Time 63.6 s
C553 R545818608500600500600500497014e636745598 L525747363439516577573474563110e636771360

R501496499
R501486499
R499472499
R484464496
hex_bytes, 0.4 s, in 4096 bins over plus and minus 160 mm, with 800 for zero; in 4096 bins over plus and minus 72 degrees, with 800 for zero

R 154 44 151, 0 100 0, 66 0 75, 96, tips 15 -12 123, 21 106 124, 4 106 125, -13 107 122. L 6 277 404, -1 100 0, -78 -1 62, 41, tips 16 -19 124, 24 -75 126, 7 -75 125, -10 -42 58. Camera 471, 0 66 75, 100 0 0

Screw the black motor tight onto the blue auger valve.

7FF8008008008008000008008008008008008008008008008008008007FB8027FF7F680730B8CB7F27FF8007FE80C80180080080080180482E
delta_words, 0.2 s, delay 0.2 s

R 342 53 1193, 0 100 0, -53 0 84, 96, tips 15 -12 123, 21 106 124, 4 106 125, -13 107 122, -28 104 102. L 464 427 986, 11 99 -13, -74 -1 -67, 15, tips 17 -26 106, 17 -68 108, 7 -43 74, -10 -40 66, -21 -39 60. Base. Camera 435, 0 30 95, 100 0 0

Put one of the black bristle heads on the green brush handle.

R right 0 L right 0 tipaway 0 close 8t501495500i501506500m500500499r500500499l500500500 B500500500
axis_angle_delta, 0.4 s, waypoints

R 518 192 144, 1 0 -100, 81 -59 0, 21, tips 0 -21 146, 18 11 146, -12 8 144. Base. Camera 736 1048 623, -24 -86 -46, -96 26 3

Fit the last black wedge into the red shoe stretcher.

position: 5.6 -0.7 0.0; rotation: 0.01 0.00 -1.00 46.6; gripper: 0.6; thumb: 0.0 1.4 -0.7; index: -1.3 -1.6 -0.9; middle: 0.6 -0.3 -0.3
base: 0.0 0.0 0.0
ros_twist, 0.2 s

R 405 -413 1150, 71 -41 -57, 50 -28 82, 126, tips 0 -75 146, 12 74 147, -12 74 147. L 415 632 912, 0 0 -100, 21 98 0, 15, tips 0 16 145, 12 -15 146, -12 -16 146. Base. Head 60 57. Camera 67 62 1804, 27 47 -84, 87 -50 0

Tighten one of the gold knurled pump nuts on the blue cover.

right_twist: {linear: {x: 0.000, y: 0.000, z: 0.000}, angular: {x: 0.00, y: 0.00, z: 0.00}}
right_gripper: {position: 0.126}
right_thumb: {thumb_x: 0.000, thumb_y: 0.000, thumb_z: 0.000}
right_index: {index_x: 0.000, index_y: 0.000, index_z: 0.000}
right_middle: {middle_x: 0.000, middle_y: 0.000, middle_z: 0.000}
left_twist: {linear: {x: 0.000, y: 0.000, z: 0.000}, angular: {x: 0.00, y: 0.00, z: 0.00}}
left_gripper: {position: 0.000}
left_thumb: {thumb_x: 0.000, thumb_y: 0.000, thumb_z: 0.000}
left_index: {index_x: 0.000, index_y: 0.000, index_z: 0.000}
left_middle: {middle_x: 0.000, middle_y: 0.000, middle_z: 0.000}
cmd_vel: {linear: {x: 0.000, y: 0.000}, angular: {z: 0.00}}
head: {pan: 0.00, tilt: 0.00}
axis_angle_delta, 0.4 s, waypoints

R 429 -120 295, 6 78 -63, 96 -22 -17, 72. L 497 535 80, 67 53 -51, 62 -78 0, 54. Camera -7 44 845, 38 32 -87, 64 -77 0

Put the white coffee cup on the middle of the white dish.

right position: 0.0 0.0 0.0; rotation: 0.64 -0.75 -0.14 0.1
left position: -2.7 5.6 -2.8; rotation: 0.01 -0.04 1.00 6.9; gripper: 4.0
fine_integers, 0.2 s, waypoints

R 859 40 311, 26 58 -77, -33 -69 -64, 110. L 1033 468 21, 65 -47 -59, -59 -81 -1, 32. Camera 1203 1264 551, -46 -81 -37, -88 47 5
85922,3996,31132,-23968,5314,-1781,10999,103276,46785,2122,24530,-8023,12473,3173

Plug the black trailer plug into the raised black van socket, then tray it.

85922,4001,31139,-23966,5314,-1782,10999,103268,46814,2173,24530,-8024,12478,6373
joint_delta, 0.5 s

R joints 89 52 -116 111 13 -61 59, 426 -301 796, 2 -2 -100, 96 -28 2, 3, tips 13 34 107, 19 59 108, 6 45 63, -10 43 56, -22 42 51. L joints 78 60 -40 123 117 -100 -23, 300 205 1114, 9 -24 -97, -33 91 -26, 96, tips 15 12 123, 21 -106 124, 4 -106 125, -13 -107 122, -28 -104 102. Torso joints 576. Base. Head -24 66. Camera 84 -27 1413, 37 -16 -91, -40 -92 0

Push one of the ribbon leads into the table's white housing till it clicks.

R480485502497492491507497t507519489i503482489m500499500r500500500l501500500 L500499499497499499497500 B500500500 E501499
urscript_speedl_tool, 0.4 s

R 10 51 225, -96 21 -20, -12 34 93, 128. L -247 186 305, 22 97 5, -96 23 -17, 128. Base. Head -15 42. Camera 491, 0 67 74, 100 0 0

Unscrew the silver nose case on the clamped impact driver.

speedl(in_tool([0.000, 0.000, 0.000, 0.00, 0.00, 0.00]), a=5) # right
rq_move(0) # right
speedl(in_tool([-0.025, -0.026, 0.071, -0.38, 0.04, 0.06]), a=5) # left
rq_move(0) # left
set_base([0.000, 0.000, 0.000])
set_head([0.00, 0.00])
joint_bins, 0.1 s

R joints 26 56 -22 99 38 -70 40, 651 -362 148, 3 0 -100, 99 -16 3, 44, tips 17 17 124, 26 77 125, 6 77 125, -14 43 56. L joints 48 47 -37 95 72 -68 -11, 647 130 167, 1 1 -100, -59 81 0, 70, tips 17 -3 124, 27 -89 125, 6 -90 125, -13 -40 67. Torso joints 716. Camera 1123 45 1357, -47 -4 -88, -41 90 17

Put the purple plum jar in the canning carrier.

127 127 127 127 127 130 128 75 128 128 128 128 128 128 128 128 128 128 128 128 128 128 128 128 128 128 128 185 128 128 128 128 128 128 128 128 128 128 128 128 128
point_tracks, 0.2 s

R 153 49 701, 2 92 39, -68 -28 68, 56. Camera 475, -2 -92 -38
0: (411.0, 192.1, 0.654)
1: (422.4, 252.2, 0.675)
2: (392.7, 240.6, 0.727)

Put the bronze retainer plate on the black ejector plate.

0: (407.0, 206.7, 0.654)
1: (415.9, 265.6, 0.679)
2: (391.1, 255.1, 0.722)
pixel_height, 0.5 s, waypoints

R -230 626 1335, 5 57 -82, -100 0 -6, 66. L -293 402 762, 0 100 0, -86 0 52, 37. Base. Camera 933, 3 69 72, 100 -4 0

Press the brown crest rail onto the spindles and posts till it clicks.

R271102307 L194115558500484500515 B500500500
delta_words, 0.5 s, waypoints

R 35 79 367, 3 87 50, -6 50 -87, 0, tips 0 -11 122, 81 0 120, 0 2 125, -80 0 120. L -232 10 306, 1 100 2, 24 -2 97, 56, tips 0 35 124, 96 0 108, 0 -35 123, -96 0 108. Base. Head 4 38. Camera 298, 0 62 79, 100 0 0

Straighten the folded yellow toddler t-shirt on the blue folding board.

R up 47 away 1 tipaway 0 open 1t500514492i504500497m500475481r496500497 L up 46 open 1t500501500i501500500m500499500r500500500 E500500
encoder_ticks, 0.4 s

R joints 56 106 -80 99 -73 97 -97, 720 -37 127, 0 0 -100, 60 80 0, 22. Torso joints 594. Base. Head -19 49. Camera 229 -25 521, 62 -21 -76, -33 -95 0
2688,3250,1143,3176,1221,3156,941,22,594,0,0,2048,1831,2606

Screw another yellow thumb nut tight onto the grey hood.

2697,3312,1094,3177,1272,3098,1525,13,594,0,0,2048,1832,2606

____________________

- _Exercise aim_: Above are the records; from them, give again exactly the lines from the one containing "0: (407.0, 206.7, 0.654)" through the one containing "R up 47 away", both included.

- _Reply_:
0: (407.0, 206.7, 0.654)
1: (415.9, 265.6, 0.679)
2: (391.1, 255.1, 0.722)
pixel_height, 0.5 s, waypoints

R -230 626 1335, 5 57 -82, -100 0 -6, 66. L -293 402 762, 0 100 0, -86 0 52, 37. Base. Camera 933, 3 69 72, 100 -4 0

Press the brown crest rail onto the spindles and posts till it clicks.

R271102307 L194115558500484500515 B500500500
delta_words, 0.5 s, waypoints

R 35 79 367, 3 87 50, -6 50 -87, 0, tips 0 -11 122, 81 0 120, 0 2 125, -80 0 120. L -232 10 306, 1 100 2, 24 -2 97, 56, tips 0 35 124, 96 0 108, 0 -35 123, -96 0 108. Base. Head 4 38. Camera 298, 0 62 79, 100 0 0

Straighten the folded yellow toddler t-shirt on the blue folding board.

R up 47 away 1 tipaway 0 open 1t500514492i504500497m500475481r496500497 L up 46 open 1t500501500i501500500m500499500r500500500 E500500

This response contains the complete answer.